The point was that a small handful of critics, who dominated the national conversation far more than they (we?) do today due to the rise of the Internet and blogs, were instructing consumers that Merlot was "the soft Cabernet" they should be drinking. Consumers responded accordingly, if rather lemming-like; Merlot sales took off, and, last time I checked, more Merlot is sold in America now than any other red wine variety, including Cabernet Sauvignon.

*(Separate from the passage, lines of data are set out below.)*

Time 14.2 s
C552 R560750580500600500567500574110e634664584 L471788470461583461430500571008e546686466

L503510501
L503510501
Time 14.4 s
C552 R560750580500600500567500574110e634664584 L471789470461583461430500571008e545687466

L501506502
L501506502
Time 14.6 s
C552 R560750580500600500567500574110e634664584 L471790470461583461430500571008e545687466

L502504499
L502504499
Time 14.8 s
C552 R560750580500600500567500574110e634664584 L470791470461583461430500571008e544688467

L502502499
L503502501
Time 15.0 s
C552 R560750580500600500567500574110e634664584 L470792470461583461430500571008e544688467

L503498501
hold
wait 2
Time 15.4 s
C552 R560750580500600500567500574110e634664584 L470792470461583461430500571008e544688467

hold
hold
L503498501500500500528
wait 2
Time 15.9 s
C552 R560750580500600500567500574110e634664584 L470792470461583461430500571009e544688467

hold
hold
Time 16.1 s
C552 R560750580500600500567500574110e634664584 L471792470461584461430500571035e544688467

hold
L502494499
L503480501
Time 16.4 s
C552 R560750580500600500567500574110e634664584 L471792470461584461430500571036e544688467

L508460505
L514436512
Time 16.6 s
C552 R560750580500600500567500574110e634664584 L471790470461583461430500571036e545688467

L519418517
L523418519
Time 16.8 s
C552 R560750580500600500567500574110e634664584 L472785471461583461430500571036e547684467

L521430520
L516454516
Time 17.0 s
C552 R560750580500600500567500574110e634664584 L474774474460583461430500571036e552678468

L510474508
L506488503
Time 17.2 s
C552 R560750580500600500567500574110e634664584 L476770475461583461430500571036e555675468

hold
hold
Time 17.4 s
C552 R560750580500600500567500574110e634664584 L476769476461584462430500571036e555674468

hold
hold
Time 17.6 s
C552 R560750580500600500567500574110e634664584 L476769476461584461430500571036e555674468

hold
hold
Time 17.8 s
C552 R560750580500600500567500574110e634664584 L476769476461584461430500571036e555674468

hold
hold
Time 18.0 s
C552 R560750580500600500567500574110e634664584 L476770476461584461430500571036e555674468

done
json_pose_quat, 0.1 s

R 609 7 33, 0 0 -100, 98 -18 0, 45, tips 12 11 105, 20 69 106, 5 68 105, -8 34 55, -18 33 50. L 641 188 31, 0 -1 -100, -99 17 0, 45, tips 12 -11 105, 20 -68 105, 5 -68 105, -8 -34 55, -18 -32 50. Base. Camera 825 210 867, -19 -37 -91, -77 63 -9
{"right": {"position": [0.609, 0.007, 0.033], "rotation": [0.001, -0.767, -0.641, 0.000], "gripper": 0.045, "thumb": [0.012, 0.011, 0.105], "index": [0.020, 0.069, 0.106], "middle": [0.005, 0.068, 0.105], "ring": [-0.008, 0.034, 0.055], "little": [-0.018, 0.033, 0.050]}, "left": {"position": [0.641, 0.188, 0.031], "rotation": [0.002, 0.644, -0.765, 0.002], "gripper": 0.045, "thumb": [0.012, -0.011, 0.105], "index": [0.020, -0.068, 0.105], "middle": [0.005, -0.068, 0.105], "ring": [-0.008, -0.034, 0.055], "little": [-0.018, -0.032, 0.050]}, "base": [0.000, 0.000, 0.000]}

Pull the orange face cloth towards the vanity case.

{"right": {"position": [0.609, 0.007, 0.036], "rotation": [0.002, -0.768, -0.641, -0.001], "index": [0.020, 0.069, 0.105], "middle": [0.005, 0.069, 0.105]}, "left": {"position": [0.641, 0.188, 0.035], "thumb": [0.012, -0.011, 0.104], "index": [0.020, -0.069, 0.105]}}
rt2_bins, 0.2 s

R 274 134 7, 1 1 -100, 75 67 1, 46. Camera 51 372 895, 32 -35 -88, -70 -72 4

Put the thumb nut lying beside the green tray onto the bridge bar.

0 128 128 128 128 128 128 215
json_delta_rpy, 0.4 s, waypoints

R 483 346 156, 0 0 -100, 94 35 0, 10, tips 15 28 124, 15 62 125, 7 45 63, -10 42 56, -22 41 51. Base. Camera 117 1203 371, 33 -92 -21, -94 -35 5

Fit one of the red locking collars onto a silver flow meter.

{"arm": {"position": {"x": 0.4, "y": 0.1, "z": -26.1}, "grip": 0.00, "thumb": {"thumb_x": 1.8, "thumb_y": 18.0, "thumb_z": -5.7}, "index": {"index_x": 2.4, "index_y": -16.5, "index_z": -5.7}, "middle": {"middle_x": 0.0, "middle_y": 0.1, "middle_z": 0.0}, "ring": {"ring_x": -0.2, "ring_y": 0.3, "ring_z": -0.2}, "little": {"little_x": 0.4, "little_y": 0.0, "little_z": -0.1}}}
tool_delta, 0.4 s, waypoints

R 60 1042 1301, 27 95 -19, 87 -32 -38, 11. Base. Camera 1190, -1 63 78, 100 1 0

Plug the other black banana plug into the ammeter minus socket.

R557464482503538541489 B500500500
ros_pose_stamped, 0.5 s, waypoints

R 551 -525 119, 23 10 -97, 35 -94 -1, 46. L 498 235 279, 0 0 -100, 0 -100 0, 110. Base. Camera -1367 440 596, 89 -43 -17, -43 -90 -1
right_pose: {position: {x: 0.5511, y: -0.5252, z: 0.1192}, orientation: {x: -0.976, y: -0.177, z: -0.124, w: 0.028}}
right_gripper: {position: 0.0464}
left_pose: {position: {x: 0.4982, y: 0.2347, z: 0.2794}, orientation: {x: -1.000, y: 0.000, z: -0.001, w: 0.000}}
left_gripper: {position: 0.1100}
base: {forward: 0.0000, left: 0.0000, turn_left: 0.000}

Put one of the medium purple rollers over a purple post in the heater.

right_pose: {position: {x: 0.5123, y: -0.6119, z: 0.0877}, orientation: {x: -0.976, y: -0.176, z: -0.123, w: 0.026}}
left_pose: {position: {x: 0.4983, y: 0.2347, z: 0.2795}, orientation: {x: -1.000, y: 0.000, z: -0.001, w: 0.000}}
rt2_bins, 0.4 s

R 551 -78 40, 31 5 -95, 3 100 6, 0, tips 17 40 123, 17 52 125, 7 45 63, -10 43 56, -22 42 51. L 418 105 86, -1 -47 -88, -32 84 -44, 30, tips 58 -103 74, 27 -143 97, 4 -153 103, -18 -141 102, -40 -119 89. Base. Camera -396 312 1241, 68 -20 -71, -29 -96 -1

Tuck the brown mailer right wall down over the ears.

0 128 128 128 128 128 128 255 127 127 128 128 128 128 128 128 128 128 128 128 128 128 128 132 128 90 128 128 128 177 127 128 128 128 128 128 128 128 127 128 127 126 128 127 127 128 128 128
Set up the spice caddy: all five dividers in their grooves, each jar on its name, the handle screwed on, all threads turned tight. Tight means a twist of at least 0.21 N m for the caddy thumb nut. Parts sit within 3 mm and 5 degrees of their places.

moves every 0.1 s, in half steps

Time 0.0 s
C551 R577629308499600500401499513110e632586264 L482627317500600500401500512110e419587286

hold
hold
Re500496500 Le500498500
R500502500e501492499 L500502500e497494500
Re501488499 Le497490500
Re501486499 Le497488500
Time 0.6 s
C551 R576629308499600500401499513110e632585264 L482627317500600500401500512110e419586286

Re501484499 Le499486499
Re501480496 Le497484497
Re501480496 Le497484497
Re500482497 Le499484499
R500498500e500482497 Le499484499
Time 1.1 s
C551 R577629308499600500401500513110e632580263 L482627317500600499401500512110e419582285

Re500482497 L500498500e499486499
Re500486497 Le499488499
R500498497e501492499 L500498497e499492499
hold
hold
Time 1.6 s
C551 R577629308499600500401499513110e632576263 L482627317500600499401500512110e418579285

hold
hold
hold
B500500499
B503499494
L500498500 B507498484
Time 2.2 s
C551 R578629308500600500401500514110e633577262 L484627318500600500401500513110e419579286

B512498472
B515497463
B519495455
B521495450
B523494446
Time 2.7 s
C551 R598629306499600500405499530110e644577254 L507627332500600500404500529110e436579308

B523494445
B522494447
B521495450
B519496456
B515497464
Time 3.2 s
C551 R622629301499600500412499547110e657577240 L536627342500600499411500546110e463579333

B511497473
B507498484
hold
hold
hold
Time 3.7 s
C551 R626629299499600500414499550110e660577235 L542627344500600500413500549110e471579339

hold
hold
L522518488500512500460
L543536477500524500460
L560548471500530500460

All well and good, but the problem was that Merlot wasn't very good. When I started getting paid to review wine, in 1989, I was shocked at the poor quality of California Merlot. It was muddy, indistinct; it had no particular personality, a bland wine that, even when ripe, had about as much personality as a doorknob. You couldn't say that about almost any other wine type: Zinfandel, Cabernet Sauvignon, Pinot Noir, Petite Sirah, Barbera, Syrah. Merlot alone was the most undistinguished "great" wine California produced.
So there was a disconnect between how much Merlot Americans drank, and its actual quality. In the 1990s, whenever I read a wine writer state that Merlot was "the soft Cabernet," I wanted to hunt him down and force a retraction. It wasn't true. There was a lot of hard, tannic, green Merlot produced in the 1990s, and Americans who gulped it so happily down didn't have a clue about what makes wine great.
Then came 2004 and a little movie, called Sideways, that virtually destroyed Merlot overnight. "I am NOT drinking any fucking Merlot!" Miles, the lead character, declared in a famous scene, and Americans, who always have had some trouble discerning the boundaries between reality and show business (ask Ronald Reagan), abandoned Merlot by the millions. Even as sales of Pinot Noir (which the film celebrated) soared, sales of Merlot fell off the cliff, except at the lowest wine levels, where it remains popular, due no doubt to its French-sounding, easy to pronounce name.
Today, statewide acreage is practically unchanged since 2001; in fact, acreage peaked in 2005, and then began to decline, the only major grape type in California, red or white, to suffer that way. Even in Napa Valley, where you would think Merlot would be welcome, if for nothing else than as a blending grape into Bordeaux-style wine, plantings have remained nearly flat for a decade, while plantings of Cabernet Sauvignon, Cabernet Franc, Petit Verdot and even Malbec are up considerably. Poor old Merlot: growers don't like growing it, winemakers don't like making it, restaurateurs don't like selling it.
In my role as a critic, I myself admit to being puzzled about Merlot. I certainly have given high scores over the years to bottlings from Chateau St. Jean, Duckhorn, Swanson, Keenan, White Cottage Ranch, Ehlers, Hall, Freemark Abbey, Carter, Trefethen, Yates Famiy, Shafer, Trinchero, Merryvale, Whitehall Lane and Pride Mountain (all, by the way, from Napa Valley and its various mountains, except for Chateau St. Jean, which is in Sonoma Valley). But I don't think I ever purchased Merlot to drink in a restaurant, or brought my own bottle and paid corkage; and I don't think I ever will. If I were looking for a Bordeaux-style wine, it would be a Cabernet Sauvignon or a blend (including blends that include Merlot). However good and rich California Merlot can be, it still seems an indistinct wine, wanting personality.
The variety likes clay soils, in California as well as in Bordeaux's Right Bank. It finds those clays in certain alluvial deposits on the east and west sides of Napa Valley. There isn't much clay in Napa's mountains, it having been washed down to the valley floor; but the mountains concentrate Merlot's fruit, as they concentrate the fruit of any grape grown in those low-vigor soils, and thicker grape skins from devigorated, dry soils contribute tannins. The prime feature of a mountain-grown Merlot from Napa Valley, therefore, is fruity concentration and firm tannins, as well as, of course, dryness. Still, in my opinion, the golden age of California Merlot is over. It could come again; one learns never to make predictions that are too firm, lest one be made to look foolish by reality. But Merlot's resurrection is not going to happen anytime soon.